About the ink, though. The ink can cost as much as the printer if the printer is used a lot, or the cartridges aren’t used enough to keep from drying out. This is no surprise to many folks. My solution was to print from anywhere else because using the ink was expensive and not using the ink meant having to buy new cartridges for just a few pages which is expensive. Thank you Sno-Isle Library System for letting me print stuff when money was the tightest. That’s also why I watch many people show up for work simply to use the printer. When I really needed good prints, I used professional services, anyway. (I shopped local for that, too. Fine Balance Imaging now known as Feather and Fox Print Co.)

Ah, but there are unofficial, supposedly generic, print cartridges that should work. A printer is a mechanical device with some logic built in. Why not go discount when trying to build a business and a career? The reason why not is that the companies making the printers can set things up that the printer may not accept the cartridges that aren’t theirs. So much for supporting small businesses. But, money was tight and risks had to be taken.

Something went wrong. First one printer, then the other failed. Help desks, forums, documentation, nothing brought them back. I won’t relay the details because there are too many, and why would I want to relive those anxieties?

A new set of full-price, official, company-approved, printer-documentation recommended cartridges bought and installed. No good. Even the new cartridges weren’t enough to appease the offended printers. Two printers out of commission while the pandemic arrives and emphasizes my need to print.

The total cost of buying ink to try to revive the printers was the cost of a new printer.

Wake up and smell the ink.

My main business computers are Chromebooks. They’re cheap, er, inexpensive; and do almost everything full-service computers can do – as long as the Chromebook is connected to the internet. Handy having that fiberoptic service, eh?

So, I took the risk and bought a new printer, something that is supposedly compatible with something as new as a Chromebook. About $260, with ink. I admit to being anxious about it. Would it fail, too?
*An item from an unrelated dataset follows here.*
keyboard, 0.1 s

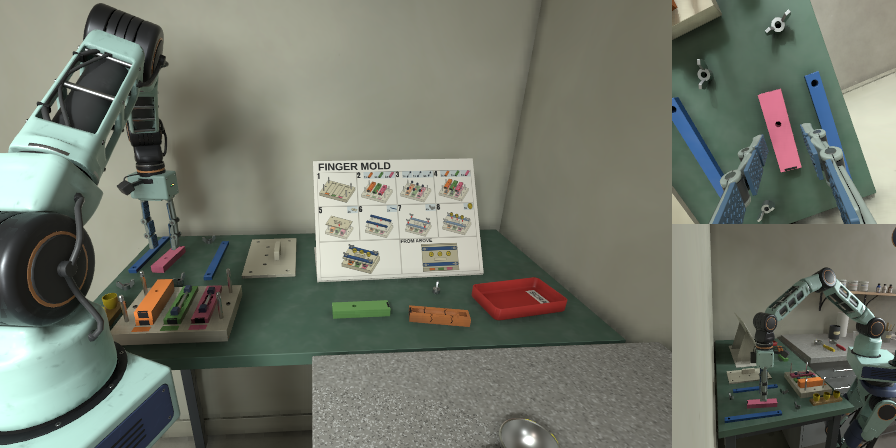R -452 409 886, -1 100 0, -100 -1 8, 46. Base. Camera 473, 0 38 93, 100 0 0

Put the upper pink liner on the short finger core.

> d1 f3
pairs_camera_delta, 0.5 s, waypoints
The unboxing and the assembly went well enough. Whew. Now, to connect it to…what? Instead of a cable running from the printer to the computer, this one is so new it relied on wi-fi. Cool. OK. How do I type in a wi-fi password on a numeric keyboard? Ah. Lots of hit this button then hit that button while squinting at tiny characters in a dim part of the office. Ten tries later I gave up. Ten minutes later I tried again. Two tries later something, and I don’t even know what that something was, something worked. I sat back, stared at the innocuously correct printed page, and didn’t want to touch anything, not the cables, the buttons, the chassis. A half hour later I printed another test page, accumulated my courage, and slid the whole thing into its place in the furniture.

One way to fix a problem with an HP printer? Buy one from Canon.

That was celebration number 1.

That left me with two questionable printers and a desk at the office with no convenient way to print. They have printers, but sometimes it is very handy to have one within arm’s reach.

I was done buying more ink. If I could get them to work with the old cartridges, great; otherwise, off to the recycler.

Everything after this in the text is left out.